I grew up in a wonderfully diverse, increasingly Latino neighborhood, where me and bunch of other young goofballs played as much soccer as baseball or fooball. I liked all the other sports – but I loved soccer.
After graduating from the University of Texas in 1990, I was lucky enough to land at The Dallas Morning News and its blue chip sports section. I rehearsed the good tenets of solid journalism while covering high schools first, then colleges, and then while populating a gossipy, snarky Page 2 column on local sports personalities. (It looked and read a little like a first-gen sports blog.) All the time, I kept watch over the soccer scene, too.
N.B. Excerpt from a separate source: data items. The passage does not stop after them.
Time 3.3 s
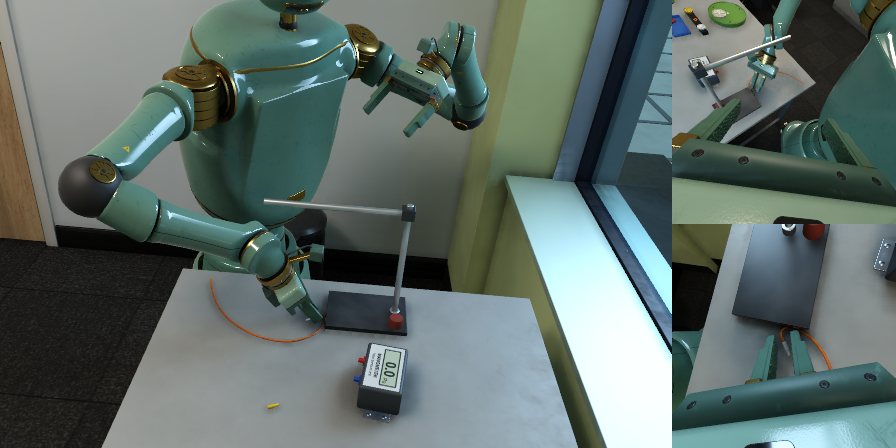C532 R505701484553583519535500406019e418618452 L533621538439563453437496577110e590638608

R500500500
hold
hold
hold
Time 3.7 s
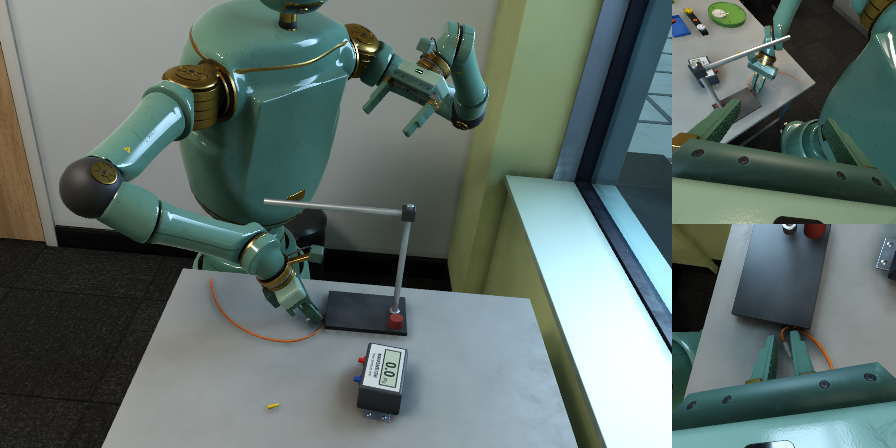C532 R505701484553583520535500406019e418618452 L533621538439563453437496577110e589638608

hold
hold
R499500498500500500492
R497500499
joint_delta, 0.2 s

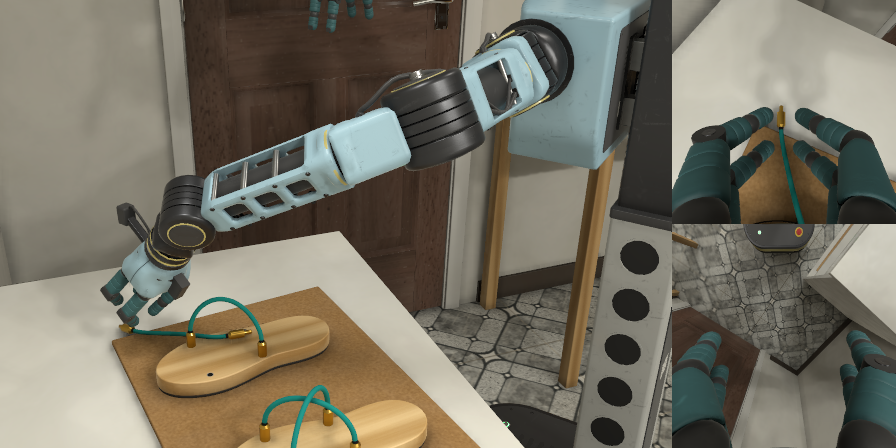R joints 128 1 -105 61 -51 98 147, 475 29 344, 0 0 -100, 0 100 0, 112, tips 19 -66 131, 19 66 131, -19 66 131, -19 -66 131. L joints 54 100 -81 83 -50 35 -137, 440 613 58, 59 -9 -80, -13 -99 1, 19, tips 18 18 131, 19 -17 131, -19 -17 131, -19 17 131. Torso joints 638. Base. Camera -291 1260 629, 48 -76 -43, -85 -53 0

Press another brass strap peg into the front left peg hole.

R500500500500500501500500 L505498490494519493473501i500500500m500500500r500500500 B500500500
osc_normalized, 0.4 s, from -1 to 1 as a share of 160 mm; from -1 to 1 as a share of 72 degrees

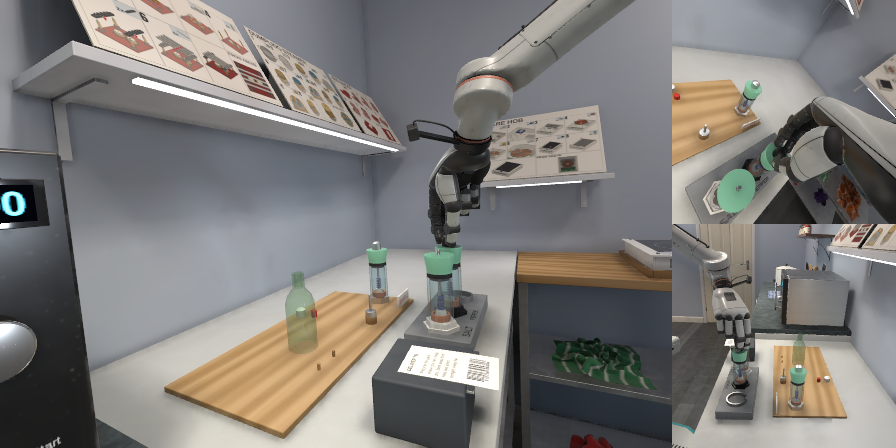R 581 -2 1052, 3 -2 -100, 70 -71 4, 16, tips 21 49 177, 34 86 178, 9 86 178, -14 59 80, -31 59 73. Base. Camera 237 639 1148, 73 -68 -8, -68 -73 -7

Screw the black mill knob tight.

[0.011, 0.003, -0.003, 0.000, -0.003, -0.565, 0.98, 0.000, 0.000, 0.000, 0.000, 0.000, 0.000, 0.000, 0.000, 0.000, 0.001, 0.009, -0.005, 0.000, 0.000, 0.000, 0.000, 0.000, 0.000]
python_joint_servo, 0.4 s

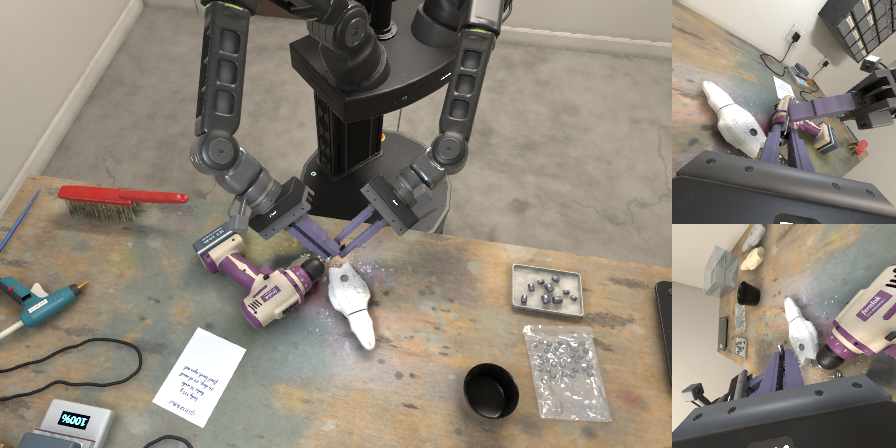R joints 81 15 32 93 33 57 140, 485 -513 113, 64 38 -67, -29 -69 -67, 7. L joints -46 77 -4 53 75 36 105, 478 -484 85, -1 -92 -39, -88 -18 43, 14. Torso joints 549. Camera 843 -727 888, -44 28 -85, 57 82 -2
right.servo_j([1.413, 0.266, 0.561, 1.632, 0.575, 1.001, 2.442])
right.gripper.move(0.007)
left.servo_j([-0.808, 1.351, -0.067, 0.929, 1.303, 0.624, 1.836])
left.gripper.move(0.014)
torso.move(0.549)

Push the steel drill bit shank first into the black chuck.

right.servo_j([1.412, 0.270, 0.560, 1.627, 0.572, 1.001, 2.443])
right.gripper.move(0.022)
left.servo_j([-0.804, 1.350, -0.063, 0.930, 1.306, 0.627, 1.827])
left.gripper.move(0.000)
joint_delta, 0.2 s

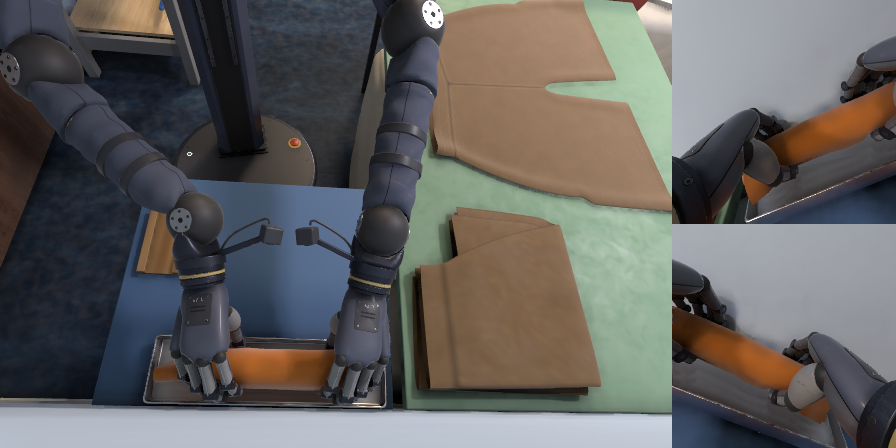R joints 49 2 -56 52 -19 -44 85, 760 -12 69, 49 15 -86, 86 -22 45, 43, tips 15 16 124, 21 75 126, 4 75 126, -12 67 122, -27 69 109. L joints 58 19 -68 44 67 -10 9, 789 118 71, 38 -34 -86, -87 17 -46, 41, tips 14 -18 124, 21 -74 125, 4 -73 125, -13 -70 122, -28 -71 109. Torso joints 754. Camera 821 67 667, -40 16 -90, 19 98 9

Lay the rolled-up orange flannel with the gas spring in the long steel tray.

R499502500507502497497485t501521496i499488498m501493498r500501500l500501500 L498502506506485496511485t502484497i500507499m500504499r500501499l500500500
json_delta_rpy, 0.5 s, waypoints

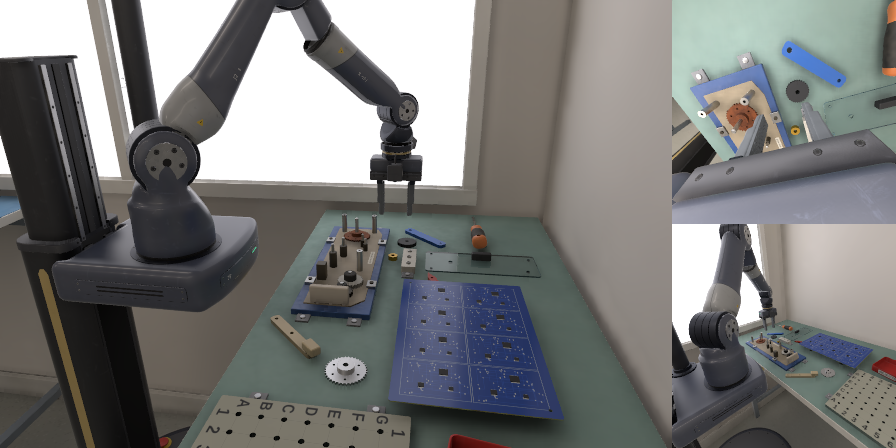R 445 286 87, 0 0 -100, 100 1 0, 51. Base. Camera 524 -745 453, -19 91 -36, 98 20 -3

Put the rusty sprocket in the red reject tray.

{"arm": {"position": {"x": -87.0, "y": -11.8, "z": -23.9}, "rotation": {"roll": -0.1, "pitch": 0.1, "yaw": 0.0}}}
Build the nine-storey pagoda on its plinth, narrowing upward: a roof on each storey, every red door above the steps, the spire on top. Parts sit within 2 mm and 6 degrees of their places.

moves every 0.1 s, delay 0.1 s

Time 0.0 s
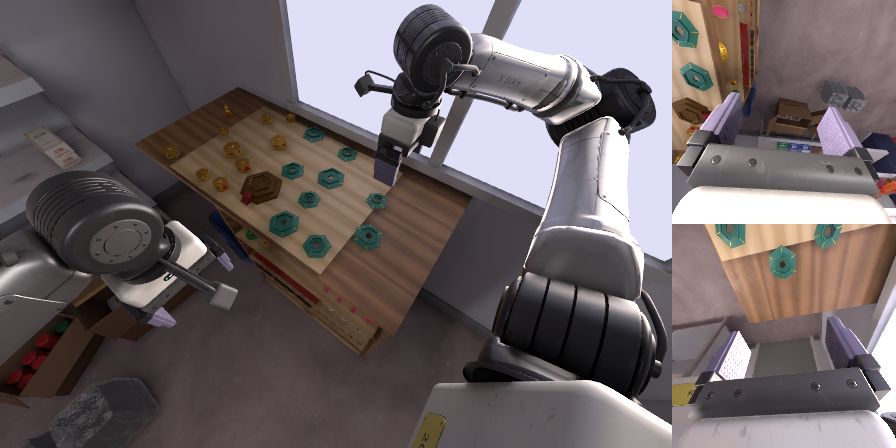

So I covered World Cups in 1994, 1998, 2002 and 2006 for the News. I was also stationed along the Major League Soccer watchtower the entire time, from first kick of that old school Mitre ball in 1996. Along the way, I introduced one of the paper’s first blogs, doing my part to drag the stubborn industry past its old ways.
I was on a train between Hamburg and Berlin smack in the middle of World Cup 2006 when I made the final decision to get out of newspapers (while the gettin’ was still good). I wanted to try life as a fulltime freelance journalist, specializing in soccer. Economically, it was a ridiculous plan. But you want what you want. And somehow, along with some other non-soccer writing assignments here and there, I’ve made it work.
I wrote for ESPN Soccernet through 2009 and then moved to SI.com. All along, I wrote regularly for MLSSoccer.com and daily for my own blog, Daily Soccer Fix (R.I.P.).
Now, I’ll be pouring all the prose, praise, appraisal and critique into one site. I’m thrilled to be heading up NBC Sports Digital’s new platform ProSoccerTalk (see previous post), and what a hoot this thing is going to be.
Just so you know, when I’m not writing about soccer or running with my dogs, I coach a good bunch of young men (under-13s) in a select league in Dallas. And I still play – although at a decreasingly competitive level! None of us are getting any younger, ya know.